The team’s findings build on an earlier UCLA discovery identifying “**zombie” coronavirus fragments that can imitate the activity of molecules from the body’s own immune system to drive inflammation**. Now, not only have the researchers shown that human immune enzymes can break down the SARS-CoV-2 spike protein into such fragments, they found that some fragments can work together to attack important types of immune cells by targeting their cell shapes.
For those interested, here’s the link to the peer reviewed journal article:
https://www.pnas.org/doi/10.1073/pnas.2521841122
I have no clue what that means in detail, but it reads very bad.
If someone has a text for the scientific illiterate normies, like me, I’ll be very happy.
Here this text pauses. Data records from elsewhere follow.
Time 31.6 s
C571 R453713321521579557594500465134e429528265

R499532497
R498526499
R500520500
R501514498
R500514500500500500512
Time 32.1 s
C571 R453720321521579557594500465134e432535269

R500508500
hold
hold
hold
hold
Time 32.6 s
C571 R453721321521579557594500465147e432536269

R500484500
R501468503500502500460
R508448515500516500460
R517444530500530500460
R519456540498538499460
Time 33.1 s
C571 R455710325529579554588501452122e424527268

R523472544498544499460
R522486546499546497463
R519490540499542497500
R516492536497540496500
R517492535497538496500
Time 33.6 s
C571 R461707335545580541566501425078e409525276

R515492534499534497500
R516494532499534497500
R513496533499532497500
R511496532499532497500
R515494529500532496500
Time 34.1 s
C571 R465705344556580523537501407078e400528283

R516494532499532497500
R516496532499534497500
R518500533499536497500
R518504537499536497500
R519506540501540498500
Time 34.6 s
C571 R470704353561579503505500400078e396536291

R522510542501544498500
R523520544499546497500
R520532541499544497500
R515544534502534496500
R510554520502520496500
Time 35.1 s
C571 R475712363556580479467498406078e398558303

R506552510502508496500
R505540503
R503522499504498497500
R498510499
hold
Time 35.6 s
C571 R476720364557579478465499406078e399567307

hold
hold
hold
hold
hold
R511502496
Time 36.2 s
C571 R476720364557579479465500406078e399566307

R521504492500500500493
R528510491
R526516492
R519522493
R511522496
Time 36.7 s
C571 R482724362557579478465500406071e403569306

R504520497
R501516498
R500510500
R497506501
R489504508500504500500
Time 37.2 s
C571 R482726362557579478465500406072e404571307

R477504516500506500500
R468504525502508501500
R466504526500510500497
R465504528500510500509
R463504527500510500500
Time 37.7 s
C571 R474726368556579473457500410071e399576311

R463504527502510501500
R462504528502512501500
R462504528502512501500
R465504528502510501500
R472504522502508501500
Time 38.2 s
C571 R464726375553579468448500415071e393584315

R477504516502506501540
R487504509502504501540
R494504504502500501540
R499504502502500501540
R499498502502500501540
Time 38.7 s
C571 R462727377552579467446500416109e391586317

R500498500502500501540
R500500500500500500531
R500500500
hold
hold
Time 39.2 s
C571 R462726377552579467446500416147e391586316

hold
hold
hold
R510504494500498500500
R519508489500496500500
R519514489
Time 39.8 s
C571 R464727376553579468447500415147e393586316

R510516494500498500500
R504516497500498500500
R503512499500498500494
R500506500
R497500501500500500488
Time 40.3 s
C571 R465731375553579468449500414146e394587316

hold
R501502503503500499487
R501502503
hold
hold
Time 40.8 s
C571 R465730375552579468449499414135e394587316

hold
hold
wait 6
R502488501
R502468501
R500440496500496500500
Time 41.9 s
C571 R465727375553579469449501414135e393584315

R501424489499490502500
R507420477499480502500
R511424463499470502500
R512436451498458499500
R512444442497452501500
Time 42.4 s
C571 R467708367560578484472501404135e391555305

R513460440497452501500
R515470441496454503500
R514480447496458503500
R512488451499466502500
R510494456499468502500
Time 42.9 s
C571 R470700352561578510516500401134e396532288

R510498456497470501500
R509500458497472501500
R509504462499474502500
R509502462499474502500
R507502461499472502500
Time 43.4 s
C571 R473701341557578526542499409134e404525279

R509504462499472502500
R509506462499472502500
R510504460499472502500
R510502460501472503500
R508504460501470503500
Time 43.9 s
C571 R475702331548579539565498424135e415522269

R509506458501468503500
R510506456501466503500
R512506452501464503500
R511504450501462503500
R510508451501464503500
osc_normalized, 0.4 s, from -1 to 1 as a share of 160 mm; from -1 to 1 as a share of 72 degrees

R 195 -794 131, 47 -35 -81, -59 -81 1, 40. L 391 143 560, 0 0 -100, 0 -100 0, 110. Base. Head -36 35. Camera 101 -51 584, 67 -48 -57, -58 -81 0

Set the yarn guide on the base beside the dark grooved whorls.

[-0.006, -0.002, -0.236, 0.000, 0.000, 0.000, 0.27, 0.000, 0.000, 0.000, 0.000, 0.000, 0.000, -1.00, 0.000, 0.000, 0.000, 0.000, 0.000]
From an evolutionary standpoint, have we ever seen a virus with as many features as the Sars-cov-2 ?
A month after I recovered from COVID I was diagnosed out of nowhere with mono in my mid 30s which resulted in severe liver inflammation, bells palsy, chronically swollen lymph nodes and up to this point an unending 15 month (NDPH) headache. Prior to COVID I had 0 health issues. Based on the results of this study would it be possible that COVID compromised my immune system to make me more susceptible to both getting Mono and the wrath of chronic health conditions I’ve dealt with since?
This is the second study I’ve seen indicating the spike protein alone can be dangerous, but my understanding is the mRNA COVID vaccine makes your cells produce spike protein which the immune system then learns to destroy.
But nobody mentions when they talk about spike protein being dangerous, how or if this might apply to the risk profile of vaccines that contain or have your body produce this potentially dangerous protein?